Invoking the pandemic, advocates seek federal money for agencies that support museum programmes as well as operations grants and charitable tax deductions

The Hammer Museum in Los Angeles, which like other California museums is closed. It received a $2.3m grant last year through the federal Paycheck Protection Program Courtesy of the Hammer

The American Alliance of Museums (AAM) today issued a plea from 600 supporters across the nation to Congressional lawmakers to approve funding for museums reeling from shutdowns resulting from the coronavirus pandemic.

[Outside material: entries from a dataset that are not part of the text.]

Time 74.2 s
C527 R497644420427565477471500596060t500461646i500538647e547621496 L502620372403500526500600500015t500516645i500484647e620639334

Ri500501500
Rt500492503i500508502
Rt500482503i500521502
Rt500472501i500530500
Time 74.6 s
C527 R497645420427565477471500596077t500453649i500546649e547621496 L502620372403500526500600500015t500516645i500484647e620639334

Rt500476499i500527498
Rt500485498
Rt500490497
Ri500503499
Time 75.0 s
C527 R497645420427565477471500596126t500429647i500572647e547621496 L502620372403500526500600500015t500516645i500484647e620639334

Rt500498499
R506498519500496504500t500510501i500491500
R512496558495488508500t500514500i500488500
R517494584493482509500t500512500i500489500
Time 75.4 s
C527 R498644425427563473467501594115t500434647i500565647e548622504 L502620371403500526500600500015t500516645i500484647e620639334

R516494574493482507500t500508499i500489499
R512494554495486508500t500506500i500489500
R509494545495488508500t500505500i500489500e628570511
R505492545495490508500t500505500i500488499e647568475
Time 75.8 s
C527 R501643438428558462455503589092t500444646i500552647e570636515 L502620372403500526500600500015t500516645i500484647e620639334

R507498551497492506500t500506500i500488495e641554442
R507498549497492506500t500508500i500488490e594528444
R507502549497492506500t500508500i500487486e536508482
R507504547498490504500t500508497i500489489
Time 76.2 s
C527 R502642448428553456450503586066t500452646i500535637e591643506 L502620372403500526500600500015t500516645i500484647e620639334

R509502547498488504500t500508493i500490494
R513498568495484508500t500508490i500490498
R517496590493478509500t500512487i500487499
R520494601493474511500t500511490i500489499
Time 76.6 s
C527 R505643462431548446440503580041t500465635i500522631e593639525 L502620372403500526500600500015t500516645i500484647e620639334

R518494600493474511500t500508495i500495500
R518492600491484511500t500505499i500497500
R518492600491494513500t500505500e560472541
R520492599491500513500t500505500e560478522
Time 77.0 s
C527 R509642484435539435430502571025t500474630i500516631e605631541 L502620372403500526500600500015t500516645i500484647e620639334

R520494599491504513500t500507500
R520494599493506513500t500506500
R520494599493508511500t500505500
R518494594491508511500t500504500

“The pandemic has provided an overdue wake-up call for Congress and decision-makers who haven’t always understood the business models, or value, of museums,” says Laura Lott, the organisation’s president and chief executive, in a statement. The AAM has declared a Museums Advocacy Day stretching from Monday to today.

“Museum recovery will take years and without a sustained Congressional lifeline, I fear that many museums will be lost forever,” Lott says.

Among the goals sought in the appeal are Congressional funding for museum programmes sponsored by the federal Institute of Museum and Library Services and other agencies that help museums serve their communities. The advocates also urge Congress to allow Americans to deduct charitable contributions on their tax returns regardless of whether they specify the entities to which their money has been given.

In addition, they ask Congress to support increases in funding for the so-called Shuttered Venue Operators Grants, established by Congress in December, which now include some $15bn in outlays to venues that have been shut down.

While not mentioning the Trump administration, the AAM notes that museum advocates have fought back efforts to dissolve the Institute of Museum and Library Services, the National Endowment for the Arts and the National Endowment for the Humanities, and have lobbied to promote the allocation of forgivable federal Paycheck Protection Program loans to museums. It also cites “the critical role museums play in society and the communities, urban and rural, they serve every day, all across the nation”.